The experience informed the title of the song, which is just one of the many wild song titles featured on New Blue Sun. "I actually turned into a panther. It was doing this thing called toning. Toning is another way of purging. And toning is where you make these vibrational noises that you can't control. It started playing me like an instrument," he continued. "I started as a panther and then it would make me do these long kind of tones and started changing the notes."

On the album, which drops on Friday, November 17, he mimicked the toning. "The funny thing in the aya session, I was like, Damn, I wish I had my phone so I can record this 'cause, like, it'd be so dope," he said. "I'm witnessing it and I'm watching it and it holds you for so long.
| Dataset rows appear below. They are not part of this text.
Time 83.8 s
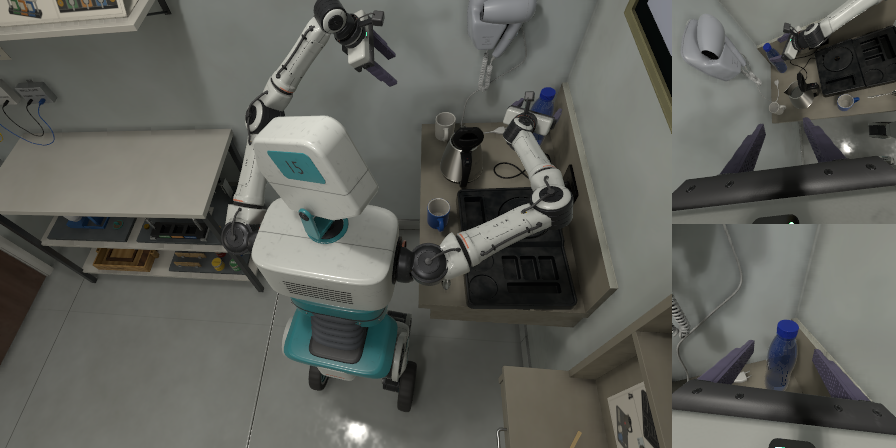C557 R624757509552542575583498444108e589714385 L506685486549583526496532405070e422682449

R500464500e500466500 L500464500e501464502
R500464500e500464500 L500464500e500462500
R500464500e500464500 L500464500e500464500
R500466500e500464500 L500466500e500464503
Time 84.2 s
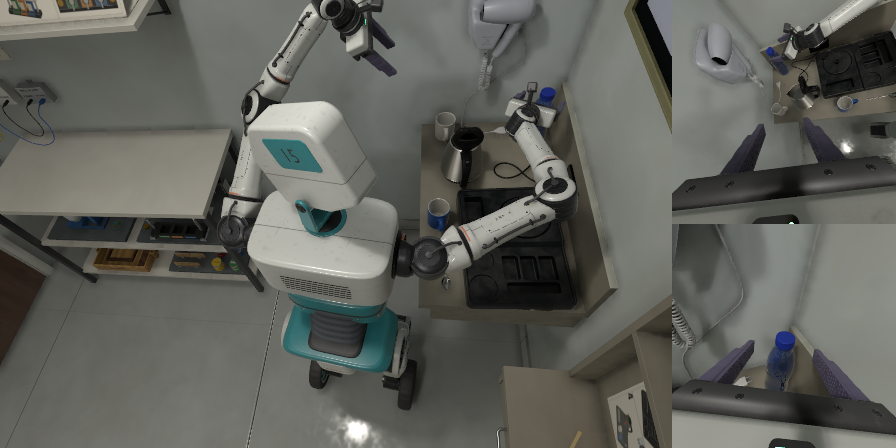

I'm like, where's this breath coming from? And then you end off and you go and do it again. And I'm like, whoa, what is happening right now? So that's what I'm talking about in that title."

Asked whether the experience was scary, he said it was "kind of intriguing" because he was "digging the sound." However, a shaman came over to him to fan him and suggested he was experiencing "like 20 years of therapy" at once. "I guess I had to get through that moment. But yeah, it was just interesting because my mouth actually shaped like a panther," he added. "I was a changed person when I left Hawaii."

In the interview, he also shared what interested him about tripping on ayahuasca and said he did a lot of research about it before indulging. He stressed, however, that he thinks first-time users shouldn't be forced into doing it. "The plants have been here way before we were human," he said. "So it's like you're having a conversation with your great-great-great-great-great-great-great-great-great-great-great-great-great-great-great-great-great-great-great-great-great-grandmothers."

André, who has yet to release a solo rap album, said that he shared some of the music on the record with Tyler, the Creator and Frank Ocean. “So it's us three sitting there listening to these three songs and I just kind of wanted to get an opinion,” he said in the NPR interview. “And it was just good for me to hear with somebody else.”

Other notable track titles on André's new album include "Ninety Three 'Til Infinity and Beyoncé," "The Slang Word P(*)ssy Rolls Off the Tongue With Far Better Ease Than the Proper Word Vagina. Do You Agree?," and "I Swear, I Really Wanted to Make a “Rap” Album but This Is Literally the Way the Wind Blew Me This Time."